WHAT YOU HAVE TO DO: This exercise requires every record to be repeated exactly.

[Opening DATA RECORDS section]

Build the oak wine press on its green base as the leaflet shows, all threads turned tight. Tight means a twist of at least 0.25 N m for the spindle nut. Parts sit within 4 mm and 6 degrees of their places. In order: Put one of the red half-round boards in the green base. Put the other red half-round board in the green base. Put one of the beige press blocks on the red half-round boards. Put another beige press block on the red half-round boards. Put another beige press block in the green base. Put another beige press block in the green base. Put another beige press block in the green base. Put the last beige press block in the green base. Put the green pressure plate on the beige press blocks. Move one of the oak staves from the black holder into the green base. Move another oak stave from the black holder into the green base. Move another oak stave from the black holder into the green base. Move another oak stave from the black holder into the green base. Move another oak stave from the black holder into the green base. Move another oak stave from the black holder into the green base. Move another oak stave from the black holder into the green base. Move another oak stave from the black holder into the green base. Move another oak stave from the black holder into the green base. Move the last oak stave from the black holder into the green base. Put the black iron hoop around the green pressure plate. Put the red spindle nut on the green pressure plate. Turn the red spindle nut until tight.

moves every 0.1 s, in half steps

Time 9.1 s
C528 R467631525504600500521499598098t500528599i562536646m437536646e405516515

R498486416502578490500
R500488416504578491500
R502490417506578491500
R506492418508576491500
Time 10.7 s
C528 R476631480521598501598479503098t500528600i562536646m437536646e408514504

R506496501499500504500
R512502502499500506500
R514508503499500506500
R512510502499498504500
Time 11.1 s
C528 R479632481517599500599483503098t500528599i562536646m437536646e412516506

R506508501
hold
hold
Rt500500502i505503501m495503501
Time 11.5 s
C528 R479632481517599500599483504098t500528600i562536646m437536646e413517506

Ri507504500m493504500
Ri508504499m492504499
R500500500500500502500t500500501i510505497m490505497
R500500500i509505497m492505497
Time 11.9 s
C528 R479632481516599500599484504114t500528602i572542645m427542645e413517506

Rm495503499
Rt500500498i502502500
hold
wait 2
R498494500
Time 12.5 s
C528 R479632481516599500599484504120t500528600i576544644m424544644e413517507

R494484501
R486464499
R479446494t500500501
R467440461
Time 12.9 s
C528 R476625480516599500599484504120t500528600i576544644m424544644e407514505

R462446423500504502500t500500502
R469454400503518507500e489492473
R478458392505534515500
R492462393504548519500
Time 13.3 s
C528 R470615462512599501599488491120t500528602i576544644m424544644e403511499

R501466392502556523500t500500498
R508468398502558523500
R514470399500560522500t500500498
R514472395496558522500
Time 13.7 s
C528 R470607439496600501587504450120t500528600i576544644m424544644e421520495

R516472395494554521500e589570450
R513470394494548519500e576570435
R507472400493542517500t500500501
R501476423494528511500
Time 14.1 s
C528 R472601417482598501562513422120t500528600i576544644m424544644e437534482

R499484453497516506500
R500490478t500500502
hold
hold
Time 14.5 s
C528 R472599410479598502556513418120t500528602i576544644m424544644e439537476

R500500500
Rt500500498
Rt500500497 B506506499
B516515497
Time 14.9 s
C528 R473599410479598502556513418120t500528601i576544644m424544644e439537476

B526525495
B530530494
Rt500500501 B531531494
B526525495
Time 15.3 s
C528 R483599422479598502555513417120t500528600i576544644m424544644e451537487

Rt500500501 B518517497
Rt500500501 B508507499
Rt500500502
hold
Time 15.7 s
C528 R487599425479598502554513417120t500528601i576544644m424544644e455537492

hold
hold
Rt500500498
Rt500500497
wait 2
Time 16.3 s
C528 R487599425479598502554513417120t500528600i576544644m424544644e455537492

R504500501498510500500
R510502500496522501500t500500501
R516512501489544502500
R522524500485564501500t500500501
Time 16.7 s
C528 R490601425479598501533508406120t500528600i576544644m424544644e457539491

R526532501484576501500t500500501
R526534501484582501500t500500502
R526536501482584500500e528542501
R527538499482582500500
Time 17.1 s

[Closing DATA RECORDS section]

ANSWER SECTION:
Build the oak wine press on its green base as the leaflet shows, all threads turned tight. Tight means a twist of at least 0.25 N m for the spindle nut. Parts sit within 4 mm and 6 degrees of their places. In order: Put one of the red half-round boards in the green base. Put the other red half-round board in the green base. Put one of the beige press blocks on the red half-round boards. Put another beige press block on the red half-round boards. Put another beige press block in the green base. Put another beige press block in the green base. Put another beige press block in the green base. Put the last beige press block in the green base. Put the green pressure plate on the beige press blocks. Move one of the oak staves from the black holder into the green base. Move another oak stave from the black holder into the green base. Move another oak stave from the black holder into the green base. Move another oak stave from the black holder into the green base. Move another oak stave from the black holder into the green base. Move another oak stave from the black holder into the green base. Move another oak stave from the black holder into the green base. Move another oak stave from the black holder into the green base. Move another oak stave from the black holder into the green base. Move the last oak stave from the black holder into the green base. Put the black iron hoop around the green pressure plate. Put the red spindle nut on the green pressure plate. Turn the red spindle nut until tight.

moves every 0.1 s, in half steps

Time 9.1 s
C528 R467631525504600500521499598098t500528599i562536646m437536646e405516515

R498486416502578490500
R500488416504578491500
R502490417506578491500
R506492418508576491500
Time 10.7 s
C528 R476631480521598501598479503098t500528600i562536646m437536646e408514504

R506496501499500504500
R512502502499500506500
R514508503499500506500
R512510502499498504500
Time 11.1 s
C528 R479632481517599500599483503098t500528599i562536646m437536646e412516506

R506508501
hold
hold
Rt500500502i505503501m495503501
Time 11.5 s
C528 R479632481517599500599483504098t500528600i562536646m437536646e413517506

Ri507504500m493504500
Ri508504499m492504499
R500500500500500502500t500500501i510505497m490505497
R500500500i509505497m492505497
Time 11.9 s
C528 R479632481516599500599484504114t500528602i572542645m427542645e413517506

Rm495503499
Rt500500498i502502500
hold
wait 2
R498494500
Time 12.5 s
C528 R479632481516599500599484504120t500528600i576544644m424544644e413517507

R494484501
R486464499
R479446494t500500501
R467440461
Time 12.9 s
C528 R476625480516599500599484504120t500528600i576544644m424544644e407514505

R462446423500504502500t500500502
R469454400503518507500e489492473
R478458392505534515500
R492462393504548519500
Time 13.3 s
C528 R470615462512599501599488491120t500528602i576544644m424544644e403511499

R501466392502556523500t500500498
R508468398502558523500
R514470399500560522500t500500498
R514472395496558522500
Time 13.7 s
C528 R470607439496600501587504450120t500528600i576544644m424544644e421520495

R516472395494554521500e589570450
R513470394494548519500e576570435
R507472400493542517500t500500501
R501476423494528511500
Time 14.1 s
C528 R472601417482598501562513422120t500528600i576544644m424544644e437534482

R499484453497516506500
R500490478t500500502
hold
hold
Time 14.5 s
C528 R472599410479598502556513418120t500528602i576544644m424544644e439537476

R500500500
Rt500500498
Rt500500497 B506506499
B516515497
Time 14.9 s
C528 R473599410479598502556513418120t500528601i576544644m424544644e439537476

B526525495
B530530494
Rt500500501 B531531494
B526525495
Time 15.3 s
C528 R483599422479598502555513417120t500528600i576544644m424544644e451537487

Rt500500501 B518517497
Rt500500501 B508507499
Rt500500502
hold
Time 15.7 s
C528 R487599425479598502554513417120t500528601i576544644m424544644e455537492

hold
hold
Rt500500498
Rt500500497
wait 2
Time 16.3 s
C528 R487599425479598502554513417120t500528600i576544644m424544644e455537492

R504500501498510500500
R510502500496522501500t500500501
R516512501489544502500
R522524500485564501500t500500501
Time 16.7 s
C528 R490601425479598501533508406120t500528600i576544644m424544644e457539491

R526532501484576501500t500500501
R526534501484582501500t500500502
R526536501482584500500e528542501
R527538499482582500500
Time 17.1 s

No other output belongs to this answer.